1900 Mar 6, Gottlieb Daimler (65), designer of the 1st motorcycle, died.
(MC, 3/6/02)

1900 Mar 9, Aimone, duke of Spoleta-Aosta, Italian king of Croatia (1941-43), was born.
(MC, 3/9/02)

1900 Mar 11, British Prime Minister Lord Salisbury (1830-1903) rejected the peace overtures offered from Boer leader Paul Kruger.
(HN, 3/11/98)(WUD, 1994, p.1262)

1900 Mar 13, George Seferis (d.1991), Greek poet, was born.
(HN, 3/13/01)

1900 Mar 14, Congress ratified the Gold Standard Act for U.S. currency.
(AP, 3/14/97)(HN, 3/14/98)

1900 Mar 19, [Jean] Frederic Joliot-Curie, French physicist (Nobel 1935), was born.
(MC, 3/19/02)
1900 Mar 19, President McKinley asserted the need for free trade with Puerto Rico.
(HN, 3/19/98)

1900 Mar 21, Paul Kletzki, Polish violinist, composer, conductor, was born.
(MC, 3/21/02)

1900 Mar 23, Erich Fromm (d.1980), German-American psychologist (Sane Society), was born in Frankfurt, Germany.

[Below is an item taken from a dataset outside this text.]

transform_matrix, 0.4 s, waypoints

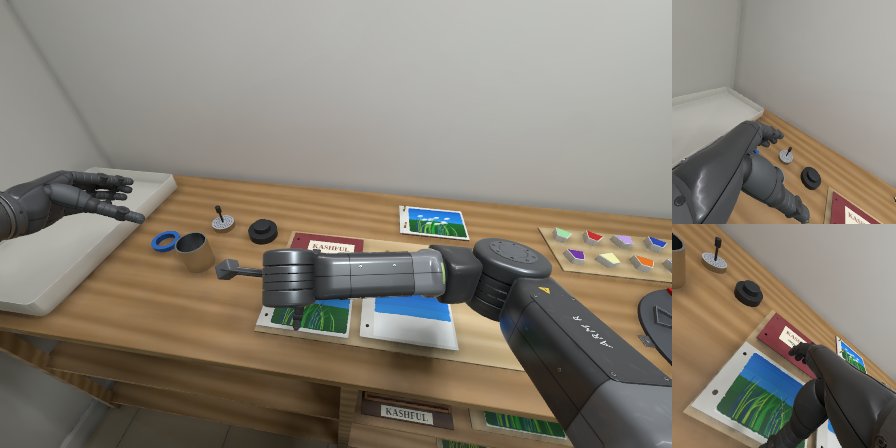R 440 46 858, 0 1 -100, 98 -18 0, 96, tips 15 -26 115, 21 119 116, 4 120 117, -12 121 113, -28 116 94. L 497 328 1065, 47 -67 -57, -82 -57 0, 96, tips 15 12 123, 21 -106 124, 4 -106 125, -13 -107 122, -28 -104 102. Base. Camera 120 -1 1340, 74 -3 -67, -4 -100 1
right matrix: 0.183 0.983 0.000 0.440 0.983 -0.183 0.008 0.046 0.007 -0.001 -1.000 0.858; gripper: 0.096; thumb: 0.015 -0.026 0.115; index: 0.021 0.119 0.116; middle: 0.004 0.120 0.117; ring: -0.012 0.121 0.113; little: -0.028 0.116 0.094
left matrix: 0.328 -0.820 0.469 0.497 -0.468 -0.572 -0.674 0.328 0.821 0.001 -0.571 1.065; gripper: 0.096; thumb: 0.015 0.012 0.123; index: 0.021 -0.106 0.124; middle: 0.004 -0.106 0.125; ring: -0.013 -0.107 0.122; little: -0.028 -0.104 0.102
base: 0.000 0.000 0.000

He wrote "The Sane Society." “Modern man thinks he loses something, time, when he does not do things quickly. Yet he does not know what to do with the time he gains, except kill it.”
(AP, 4/21/97)(HN, 3/23/99)(SS, 3/23/02)

1900 Mar 24, Mayor Van Wyck of New York broke ground for the New York subway tunnel that would link Manhattan and Brooklyn.
(HN, 3/24/98)

1900 Mar 27, The London Parliament passed the War Loan Act which gave 35 million pounds to the Boer War cause.
(HN, 3/27/98)

1900 Apr 2, Heinrich Besseler, German musicologist, was born.
(MC, 4/2/02)

1900 Apr 4, There was an assassination attempt on Prince of Wales, King Edward VII.
(MC, 4/4/02)

1900 Apr 5, Spencer Tracy (d.1967), film actor (Adam's Rib, Guess Who's Coming to Dinner), was born.
(SFEC, 4/2/00, DB p.56,58)(HN, 4/5/01)
1900 Apr 5, An assassination attempt of Prince of Wales in Brussels failed.
(MC, 4/5/02)

1900 Apr 9, British forces routed the Boers at Kroonstadt, South Africa.
(HN, 4/9/98)

1900 Apr 11, US Navy's 1st submarine made its debut.
(MC, 4/11/02)

1900 Apr 14, Salvatore Baccaloni, basso buffo (Barber of Seville, l'Eosir d'Amore) actor (Merry Andrew, Rock-a-Bye Baby), was born in Rome.
(MC, 4/14/02)
1900 Apr 14, Gates opened to the World Fair, the Great Exposition in Paris. For a few months 210 temporary pavilions from different countries and architectural styles lined the Seine. The Exposition Universale included the Exposition Decennale, an art show of painting and sculpture from the previous decade. The first working escalator (patented in 1859), was manufactured by the Otis Elevator Company for the Paris Exposition.
(http://charon.sfsu.edu/publications/PARISEXPOSITIONS/1900EXPO.html)
(HN, 4/14/98)(WSJ, 2/16/00, p.A14)(HN, 8/9/00)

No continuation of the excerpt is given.